今日は、新型コロナウイルスによる不安やストレス、相談したいことについて、メッセージが届いています。

「コロナが流行りだした頃は、ニュースを四六時中見て、ネットでも情報を集めたりしていましたが、過度の情報は自分を不安にすると思い始め、1日にニュース1回だけにしました。また、気分を明るく保つために、動画のサブスクリプションサービスで、評価を参考にしながら明るい気分になるような映画を見ることにしています。こんなことがなければ知らなかった作品なども出会えて、心豊かになったような気はしています」
メ  イ
情報がたくさん出ますので、混乱してしまったり、全部まっすぐ受け止め過ぎて苦しくなってしまうというお声を、私も患者さんからたくさん伺っています。このコロナ禍になってから、それぞれの方の価値観の違いがすごく浮き彫りになってきたので、自分と違う考え方や行動の仕方をしている方を見ると、やっぱり不安になったりイライラしてしまうというお話も伺っています。多すぎる情報とどう向き合えば良いかということなのですが、普段外来でお話ししているのは、まず1つ目に、この方は正しい対応をされていると思うのですが、情報と接する頻度を下げる。それから2つ目、情報の出どころを確認して、きちんとした専門家の方が発信している情報なのかどうか、信じる価値がある情報なのか、ということを検討する。それから3つ目は、自分自身と直接関連があるかどうか。この3つのフィルターを持つといいですよ、というお話を患者さんにもしています。

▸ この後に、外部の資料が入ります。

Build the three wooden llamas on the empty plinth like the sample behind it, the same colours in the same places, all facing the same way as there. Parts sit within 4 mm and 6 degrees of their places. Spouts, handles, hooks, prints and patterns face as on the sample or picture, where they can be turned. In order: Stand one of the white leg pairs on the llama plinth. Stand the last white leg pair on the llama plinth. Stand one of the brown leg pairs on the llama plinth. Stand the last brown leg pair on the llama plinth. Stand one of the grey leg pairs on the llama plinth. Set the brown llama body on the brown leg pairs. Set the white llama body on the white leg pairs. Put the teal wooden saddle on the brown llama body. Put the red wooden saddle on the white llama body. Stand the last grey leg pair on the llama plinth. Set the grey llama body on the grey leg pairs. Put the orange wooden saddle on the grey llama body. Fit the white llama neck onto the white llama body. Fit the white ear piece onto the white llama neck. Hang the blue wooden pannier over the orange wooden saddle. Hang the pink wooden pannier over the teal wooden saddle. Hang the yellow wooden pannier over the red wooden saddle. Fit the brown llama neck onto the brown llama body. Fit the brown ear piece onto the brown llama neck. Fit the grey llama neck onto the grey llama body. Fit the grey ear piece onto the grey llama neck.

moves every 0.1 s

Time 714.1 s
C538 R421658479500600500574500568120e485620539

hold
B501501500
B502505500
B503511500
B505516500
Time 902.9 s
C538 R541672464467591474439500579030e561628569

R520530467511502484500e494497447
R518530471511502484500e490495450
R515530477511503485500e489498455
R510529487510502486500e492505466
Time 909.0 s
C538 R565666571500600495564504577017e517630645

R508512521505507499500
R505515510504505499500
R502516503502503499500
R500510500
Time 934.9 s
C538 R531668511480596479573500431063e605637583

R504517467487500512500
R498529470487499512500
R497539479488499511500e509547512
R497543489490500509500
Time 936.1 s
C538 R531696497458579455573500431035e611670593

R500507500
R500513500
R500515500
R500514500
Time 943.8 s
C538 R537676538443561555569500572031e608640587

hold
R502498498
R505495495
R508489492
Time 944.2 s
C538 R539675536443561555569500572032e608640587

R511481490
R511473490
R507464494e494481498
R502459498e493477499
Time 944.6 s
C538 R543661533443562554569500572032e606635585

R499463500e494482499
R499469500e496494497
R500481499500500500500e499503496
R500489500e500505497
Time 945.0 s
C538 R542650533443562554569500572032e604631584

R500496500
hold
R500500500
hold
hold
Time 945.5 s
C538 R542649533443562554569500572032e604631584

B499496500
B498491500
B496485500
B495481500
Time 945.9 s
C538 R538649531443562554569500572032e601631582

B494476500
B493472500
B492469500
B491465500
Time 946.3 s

「学校が休校の時に、両親が共働きの家でうちにいないので、リモートで学校の授業を受けていましたが、一人でいること、仲良しのクラスメイトがいないことで、すごくメンタルが落ち込んだことがありました」
住  吉
12歳の方ですから、小6か中1ですね。
メ  イ
よく頑張ってくださっていると思います。私がまずおすすめしたいのは、お友達に会えなかったり、普段と違う状況になってしまったという時に、寂しい、悲しい、つらいなどという自分の気持ちを否定しないこと。こんなに大変なことになっているんだから、辛くても仕方がない状況なんだ、と1回受け入れることができるといいのかなと。
かと言ってコロナが今すぐいなくなるわけではないですから、その上で何ができるかということを考えていきます。うちにも7歳の女の子がいるんですけれども、娘の場合は、お友達とFaceTimeやZoomを使ってランチ会をしていました。なかなか一緒にご飯を食べられなかったんですけれども、コミュニケーションを無くさない、ということをしてきました。あとは、親子でよく話をして、ご両親が共働きでお家にいらっしゃらないと言いましたけれども、帰ってきてからフィードバックをもらえるといいなと。例えば、簡単に、ちょっとした達成感を味わえる活動をしてみる。お手伝いだったり、お料理の準備をしてみたり、片付けをしたり、宿題や習い事の練習だったりを、1日の中に必ず1つ入れて、帰ってきたお父さん・お母さんにその成果を見てもらって、褒めてもらったり、お互いに感謝の言葉を言い合ったり。感謝の言葉は、気持ちを助けるなと思うんですけれども、ちょっとした達成感を毎日自分で用意していくようなことができると、メンテナンスに繋がるのではないかなと思っています。